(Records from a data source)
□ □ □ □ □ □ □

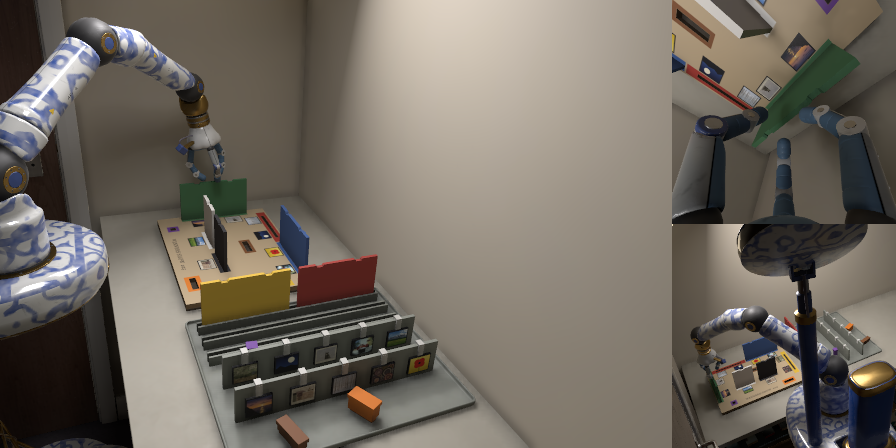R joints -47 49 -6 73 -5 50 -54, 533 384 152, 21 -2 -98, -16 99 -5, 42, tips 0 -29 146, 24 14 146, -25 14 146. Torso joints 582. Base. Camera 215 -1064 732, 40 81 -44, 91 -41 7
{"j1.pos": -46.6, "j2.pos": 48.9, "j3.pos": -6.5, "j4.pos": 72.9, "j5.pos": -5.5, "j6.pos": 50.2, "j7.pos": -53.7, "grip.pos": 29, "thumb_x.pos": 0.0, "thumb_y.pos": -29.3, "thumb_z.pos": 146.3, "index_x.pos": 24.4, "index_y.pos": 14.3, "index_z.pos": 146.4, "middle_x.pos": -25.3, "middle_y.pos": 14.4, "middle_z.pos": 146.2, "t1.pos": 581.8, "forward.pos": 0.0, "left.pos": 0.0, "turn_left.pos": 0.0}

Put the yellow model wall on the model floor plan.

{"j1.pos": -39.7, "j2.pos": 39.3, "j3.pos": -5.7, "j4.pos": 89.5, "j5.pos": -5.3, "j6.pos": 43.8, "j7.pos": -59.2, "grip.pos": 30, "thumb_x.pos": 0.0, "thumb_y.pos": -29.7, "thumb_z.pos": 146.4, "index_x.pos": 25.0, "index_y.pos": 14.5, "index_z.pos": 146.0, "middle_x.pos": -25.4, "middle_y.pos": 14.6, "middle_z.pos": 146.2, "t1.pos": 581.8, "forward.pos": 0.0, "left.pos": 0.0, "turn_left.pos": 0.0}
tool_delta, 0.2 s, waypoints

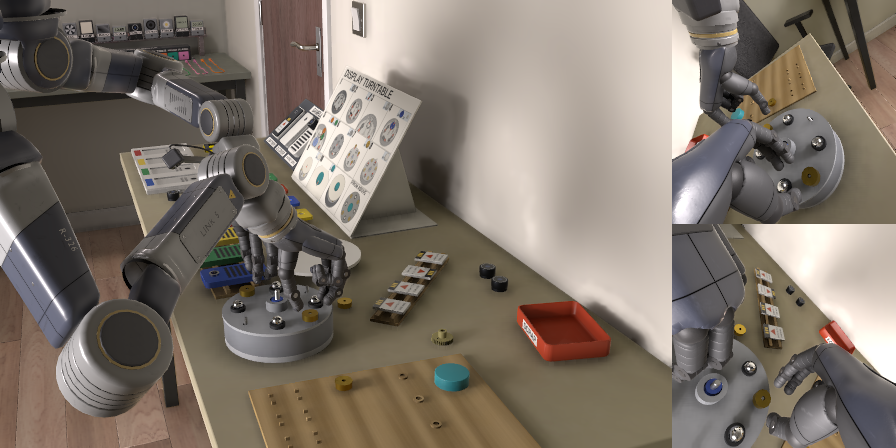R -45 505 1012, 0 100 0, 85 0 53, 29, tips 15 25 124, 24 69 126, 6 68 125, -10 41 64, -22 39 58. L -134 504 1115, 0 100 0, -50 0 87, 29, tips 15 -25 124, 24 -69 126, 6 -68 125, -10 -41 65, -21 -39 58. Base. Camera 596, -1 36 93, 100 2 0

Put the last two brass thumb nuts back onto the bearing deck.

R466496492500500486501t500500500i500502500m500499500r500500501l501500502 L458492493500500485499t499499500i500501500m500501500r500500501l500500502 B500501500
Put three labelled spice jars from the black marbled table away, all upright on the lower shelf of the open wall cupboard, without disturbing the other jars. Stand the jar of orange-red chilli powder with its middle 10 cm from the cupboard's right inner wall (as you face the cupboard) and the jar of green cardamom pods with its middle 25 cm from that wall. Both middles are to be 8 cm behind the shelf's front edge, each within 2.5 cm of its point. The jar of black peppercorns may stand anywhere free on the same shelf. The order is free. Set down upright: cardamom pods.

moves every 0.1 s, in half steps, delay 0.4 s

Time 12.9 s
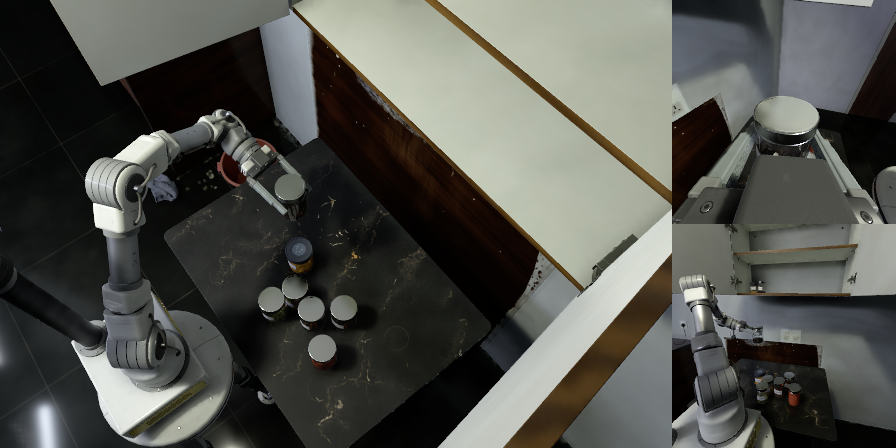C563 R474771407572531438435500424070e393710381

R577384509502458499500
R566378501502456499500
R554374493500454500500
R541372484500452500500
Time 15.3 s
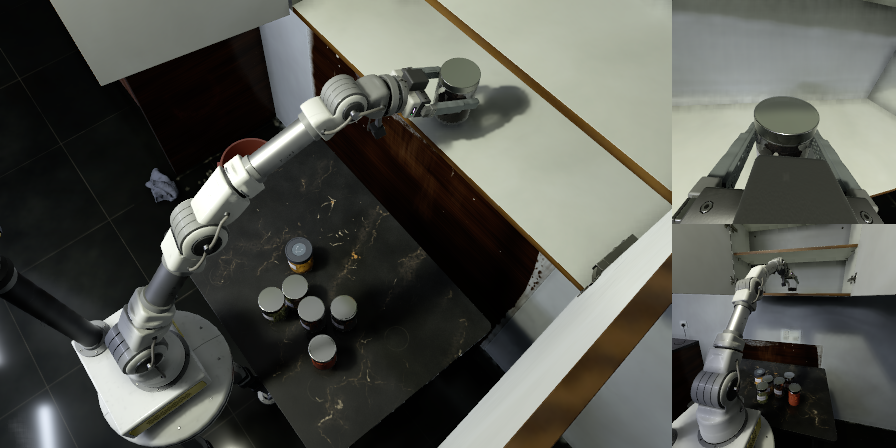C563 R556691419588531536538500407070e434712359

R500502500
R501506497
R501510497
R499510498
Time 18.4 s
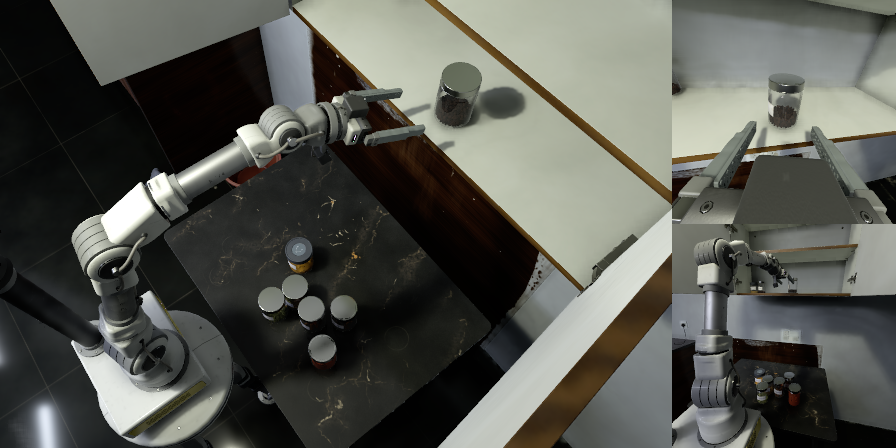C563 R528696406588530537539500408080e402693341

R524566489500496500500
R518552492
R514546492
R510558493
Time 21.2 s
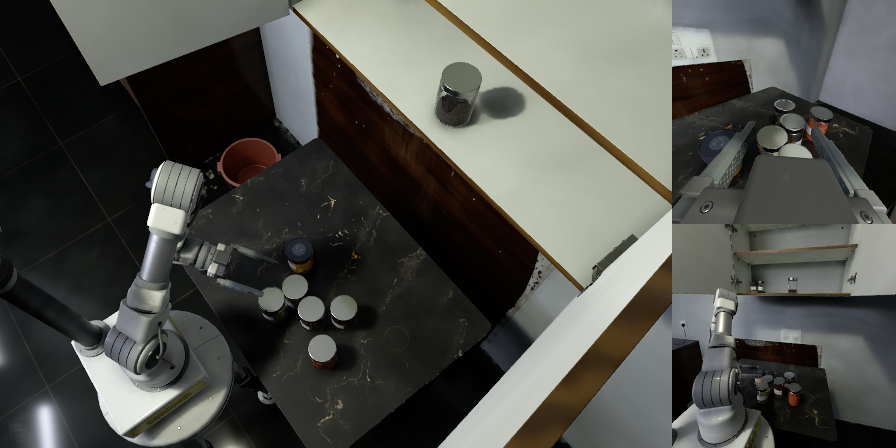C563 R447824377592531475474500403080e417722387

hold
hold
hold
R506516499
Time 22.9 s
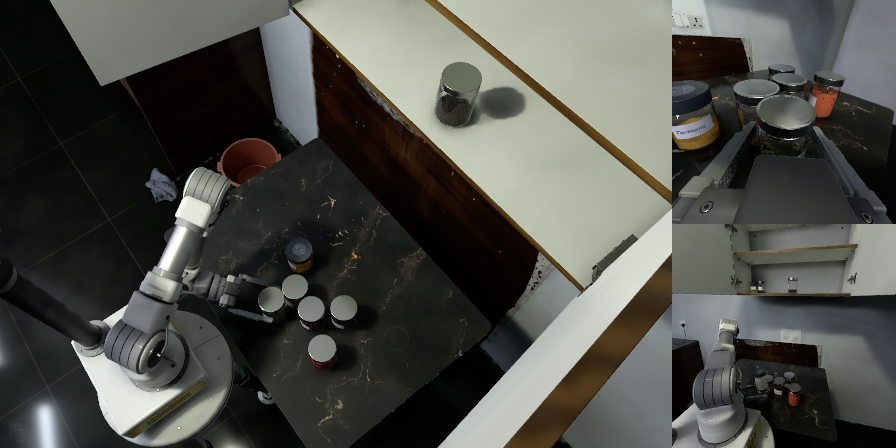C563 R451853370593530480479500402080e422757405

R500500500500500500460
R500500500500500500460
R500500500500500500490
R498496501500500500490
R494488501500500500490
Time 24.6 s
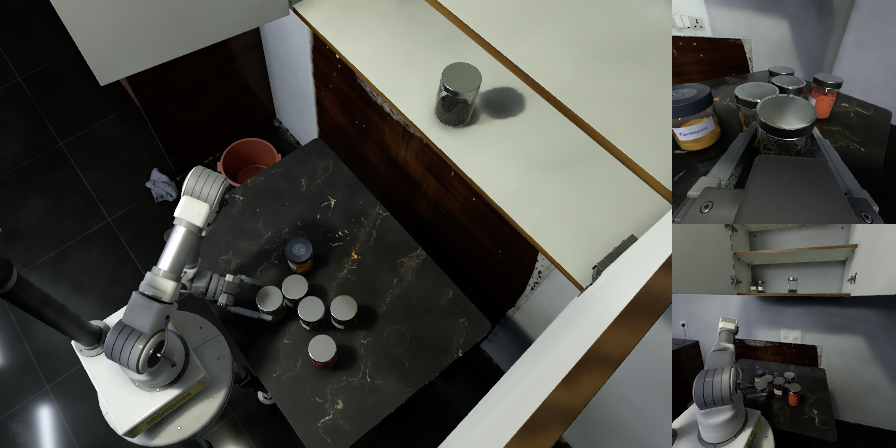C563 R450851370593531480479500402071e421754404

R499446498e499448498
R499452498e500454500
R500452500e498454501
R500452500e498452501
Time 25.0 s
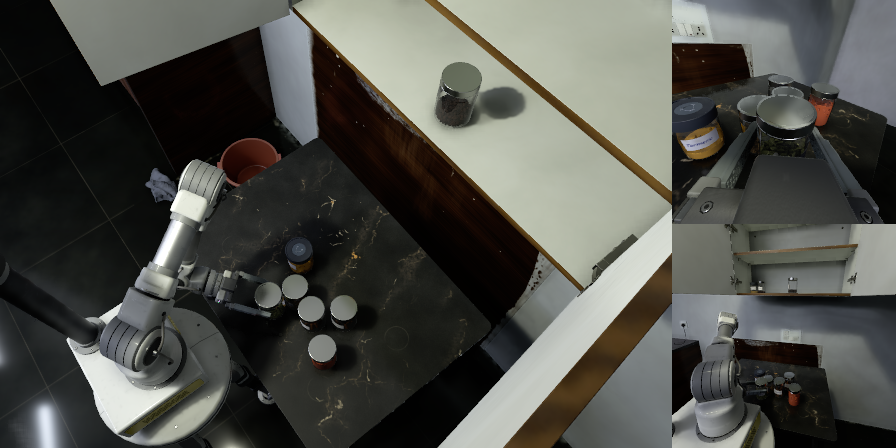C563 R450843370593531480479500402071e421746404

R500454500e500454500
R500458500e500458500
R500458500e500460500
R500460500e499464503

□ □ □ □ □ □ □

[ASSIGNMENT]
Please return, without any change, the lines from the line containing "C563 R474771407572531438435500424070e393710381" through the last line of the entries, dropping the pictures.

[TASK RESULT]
C563 R474771407572531438435500424070e393710381

R577384509502458499500
R566378501502456499500
R554374493500454500500
R541372484500452500500
Time 15.3 s
C563 R556691419588531536538500407070e434712359

R500502500
R501506497
R501510497
R499510498
Time 18.4 s
C563 R528696406588530537539500408080e402693341

R524566489500496500500
R518552492
R514546492
R510558493
Time 21.2 s
C563 R447824377592531475474500403080e417722387

hold
hold
hold
R506516499
Time 22.9 s
C563 R451853370593530480479500402080e422757405

R500500500500500500460
R500500500500500500460
R500500500500500500490
R498496501500500500490
R494488501500500500490
Time 24.6 s
C563 R450851370593531480479500402071e421754404

R499446498e499448498
R499452498e500454500
R500452500e498454501
R500452500e498452501
Time 25.0 s
C563 R450843370593531480479500402071e421746404

R500454500e500454500
R500458500e500458500
R500458500e500460500
R500460500e499464503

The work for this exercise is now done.